Perlindungan dan pengembangan martabat kemanusiaan itu merupakan kewajiban negara, yakni dengan memandang manusia qua talis, manusia adalah manusia sesuai dengan principium identatis-nya.
Terkait dengan hal tersebut, Pancasila seolah digambarkan sebagai sebuah jembatan antara keberagaman yang ada di Indonesia dimana semua keberagaman bisa berpadu satu dalam Pancasila. Sebagai pemersatu bangsa. Di tengah keberagaman Indonesia yang tak dapat dipisahkan dari Indonesia, Pancasila berperan penting.
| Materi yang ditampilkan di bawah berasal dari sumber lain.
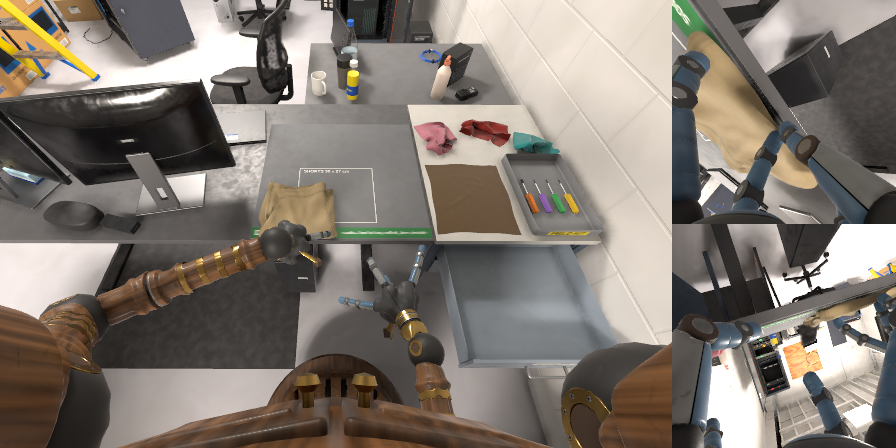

Misalnya, pada kasus perkelahian antar warga berbeda suku yang kebetulan berada dalam wilayah yang sama. Hal ini menunjukkan bahwa mereka tidak mengamalkan Pancasila dengan baik. Karena dalam Pancasila, ada sila ketiga, Persatuan Indonesia yang menjadi unsur utama pemersatu keberagaman. Kemana nilai-nilai Pancasila tersebut? Pada saat masih duduk di Sekolah Dasar, masyarakat wajib menghafal Pancasila dan bagaimana pengamalan sederhananya. Semakin bertambahnya usia, semakin banyak pengaruh yang membuat Pancasila itu luntur perlahan dalam hidup masyarakat. Misalnya, pengaruh teknologi. Teknologi pada saat ini cenderung membuat orang lebih individualis. Kebanyakan orang, teknologi itu merupakan kebutuhan utama. Persepsi orang seperti inilah yang mempermudah lunturnya Pancasila dalam hidup mereka. Saking individualisnya, untuk bersosialisasi pun sulit.
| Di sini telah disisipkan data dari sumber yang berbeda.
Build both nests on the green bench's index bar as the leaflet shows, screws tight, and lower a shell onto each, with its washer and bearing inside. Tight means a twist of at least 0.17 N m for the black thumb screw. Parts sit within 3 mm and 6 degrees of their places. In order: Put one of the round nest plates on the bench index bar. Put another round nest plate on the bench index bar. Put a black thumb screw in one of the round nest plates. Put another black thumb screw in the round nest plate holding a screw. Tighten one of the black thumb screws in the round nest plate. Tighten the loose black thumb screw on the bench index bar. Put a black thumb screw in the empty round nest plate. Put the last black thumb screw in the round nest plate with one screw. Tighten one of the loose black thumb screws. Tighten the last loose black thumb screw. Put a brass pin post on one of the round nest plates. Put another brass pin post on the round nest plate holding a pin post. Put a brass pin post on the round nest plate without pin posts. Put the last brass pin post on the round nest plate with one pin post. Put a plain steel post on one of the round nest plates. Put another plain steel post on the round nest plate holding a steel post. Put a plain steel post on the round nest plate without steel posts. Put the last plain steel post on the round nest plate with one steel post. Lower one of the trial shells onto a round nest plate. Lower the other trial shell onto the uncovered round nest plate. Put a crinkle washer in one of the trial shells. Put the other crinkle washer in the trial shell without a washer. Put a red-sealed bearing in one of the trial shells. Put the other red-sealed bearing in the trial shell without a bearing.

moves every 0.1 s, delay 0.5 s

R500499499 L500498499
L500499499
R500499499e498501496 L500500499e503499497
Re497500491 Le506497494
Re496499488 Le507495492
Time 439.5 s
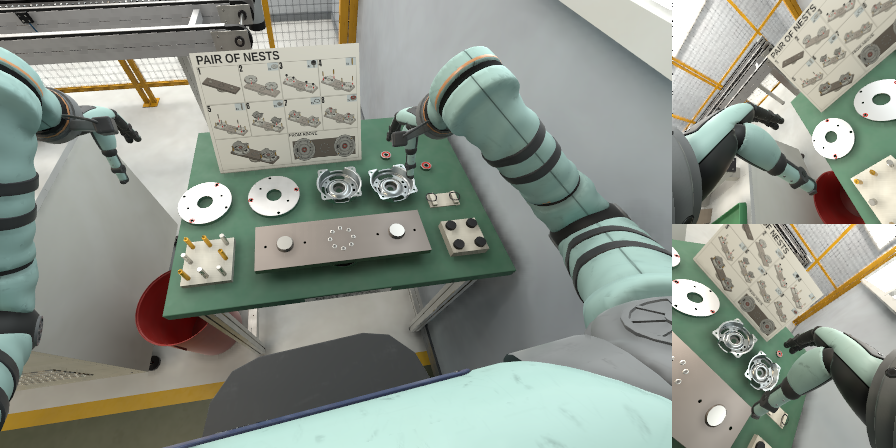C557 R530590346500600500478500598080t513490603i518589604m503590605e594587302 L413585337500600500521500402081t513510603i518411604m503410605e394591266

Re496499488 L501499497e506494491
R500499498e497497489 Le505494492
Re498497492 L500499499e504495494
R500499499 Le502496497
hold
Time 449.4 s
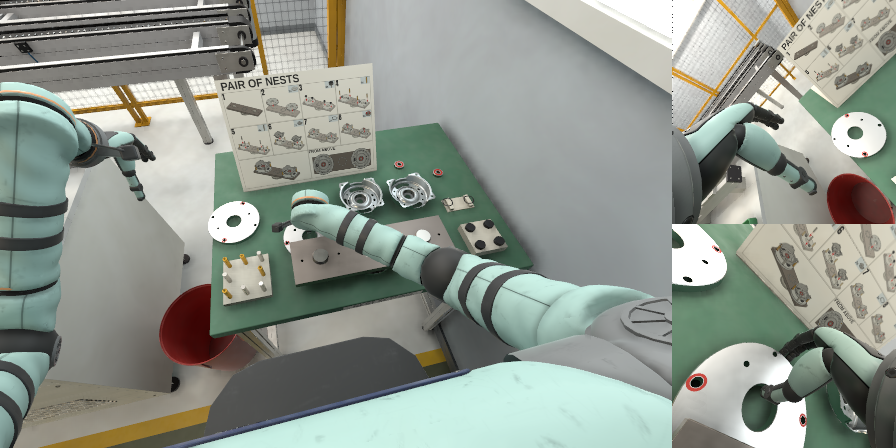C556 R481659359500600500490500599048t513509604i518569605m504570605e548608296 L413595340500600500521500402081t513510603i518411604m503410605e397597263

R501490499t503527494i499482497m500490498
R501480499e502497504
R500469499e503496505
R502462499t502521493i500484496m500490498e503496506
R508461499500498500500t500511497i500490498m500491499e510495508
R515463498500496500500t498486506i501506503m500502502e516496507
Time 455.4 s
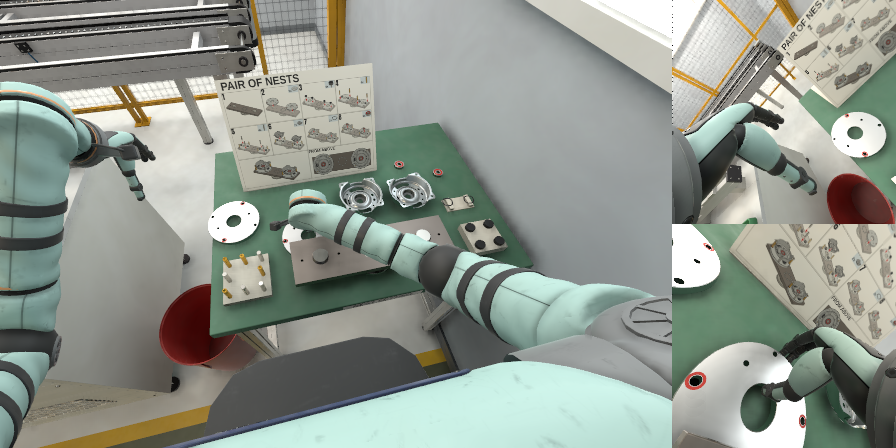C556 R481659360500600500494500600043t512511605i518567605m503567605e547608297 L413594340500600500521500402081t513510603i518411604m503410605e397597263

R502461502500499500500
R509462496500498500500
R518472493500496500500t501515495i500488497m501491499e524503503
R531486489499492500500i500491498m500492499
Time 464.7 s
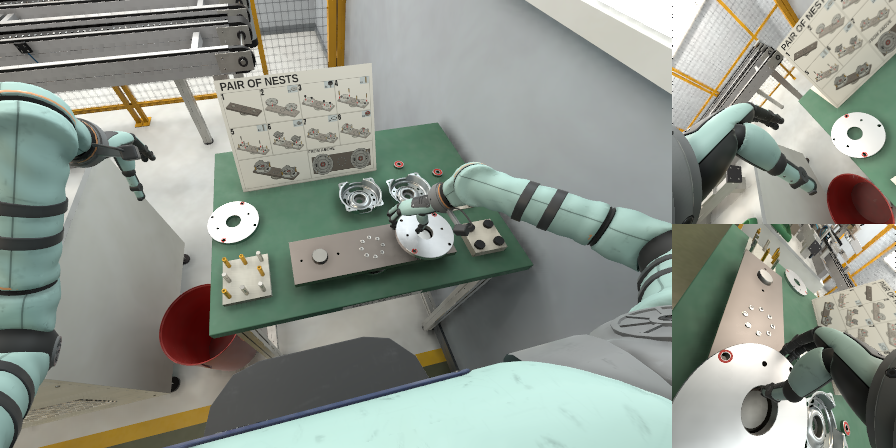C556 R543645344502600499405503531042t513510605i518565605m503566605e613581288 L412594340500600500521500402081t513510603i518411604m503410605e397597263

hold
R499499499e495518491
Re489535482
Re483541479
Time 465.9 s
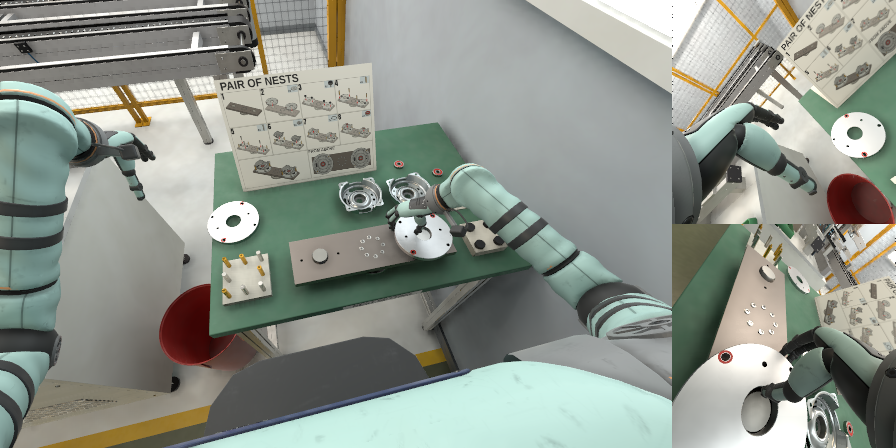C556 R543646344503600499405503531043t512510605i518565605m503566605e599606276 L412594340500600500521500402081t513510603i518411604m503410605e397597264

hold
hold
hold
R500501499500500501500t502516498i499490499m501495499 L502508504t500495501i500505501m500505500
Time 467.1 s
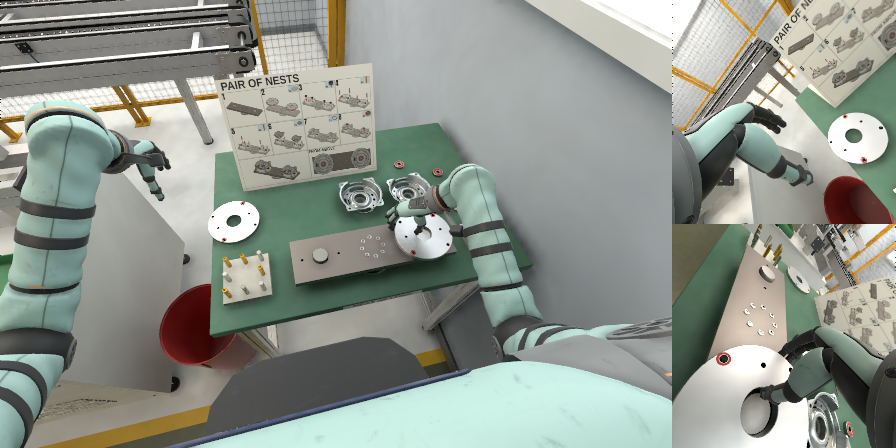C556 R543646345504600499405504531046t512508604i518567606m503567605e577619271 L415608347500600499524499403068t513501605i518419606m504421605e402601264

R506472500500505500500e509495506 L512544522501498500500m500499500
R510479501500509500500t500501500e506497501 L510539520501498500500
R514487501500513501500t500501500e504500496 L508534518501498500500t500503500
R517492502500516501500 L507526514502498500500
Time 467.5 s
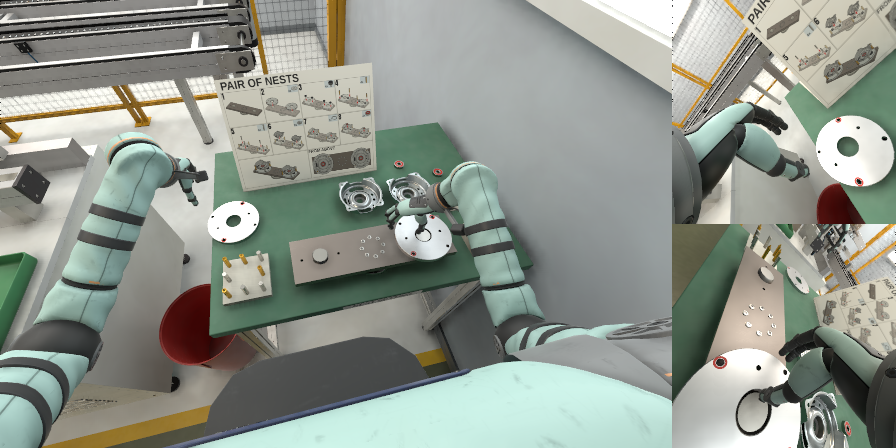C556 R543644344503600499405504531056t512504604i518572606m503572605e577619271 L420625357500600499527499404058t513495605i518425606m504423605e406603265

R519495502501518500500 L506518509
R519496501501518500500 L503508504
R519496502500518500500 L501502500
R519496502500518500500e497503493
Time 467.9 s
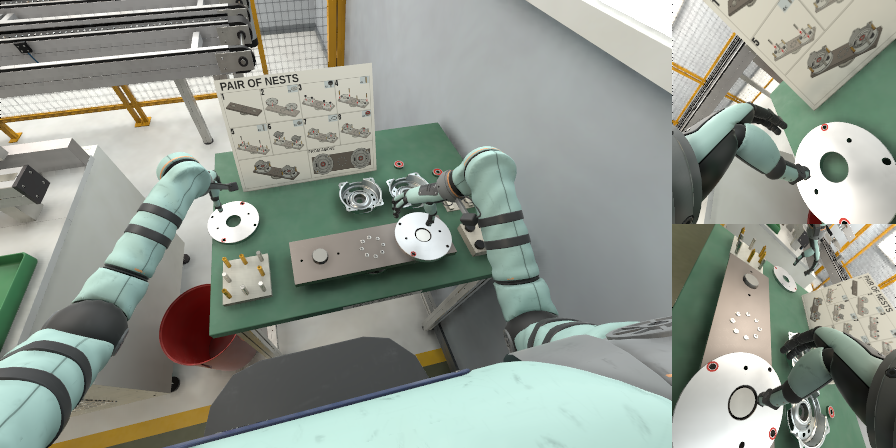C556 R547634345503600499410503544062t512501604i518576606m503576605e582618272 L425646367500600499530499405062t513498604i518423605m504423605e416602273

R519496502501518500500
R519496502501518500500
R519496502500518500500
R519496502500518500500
Pengaruh lain misalnya, lingkungan. Lingkungan yang cenderung sibuk, seperti para pekerja kantoran. Mereka cenderung memenuhi pikiran mereka dengan pekerjaan mereka di kantor. Tak jarang yang sudah jauh dari nilai-nilai kehidupan, termasuk nilai Pancasila.
Pengaruh lainnya bisa juga berasal dari cara penerapan pendidikan Pancasila itu sendiri. Baik dalam organisasi terkecil, seperti keluarga maupun dalam organisasi besar seperti partai. Tak jarang saat ini, keluarga di Indonesia kurang menerapkan nilai Pancasila itu sendiri pada anak mereka sehingga anak mereka pun tidak bisa mengamalkan nilai Pancasila dengan baik. Misalnya, pengamalan sila kelima.
Keadilan sosial bagi seluruh rakyat Indonesia. Namun perilaku anak di Indonesia kebanyakan mementingkan kepentingan sendiri dibanding harus berbagi dengan temannya.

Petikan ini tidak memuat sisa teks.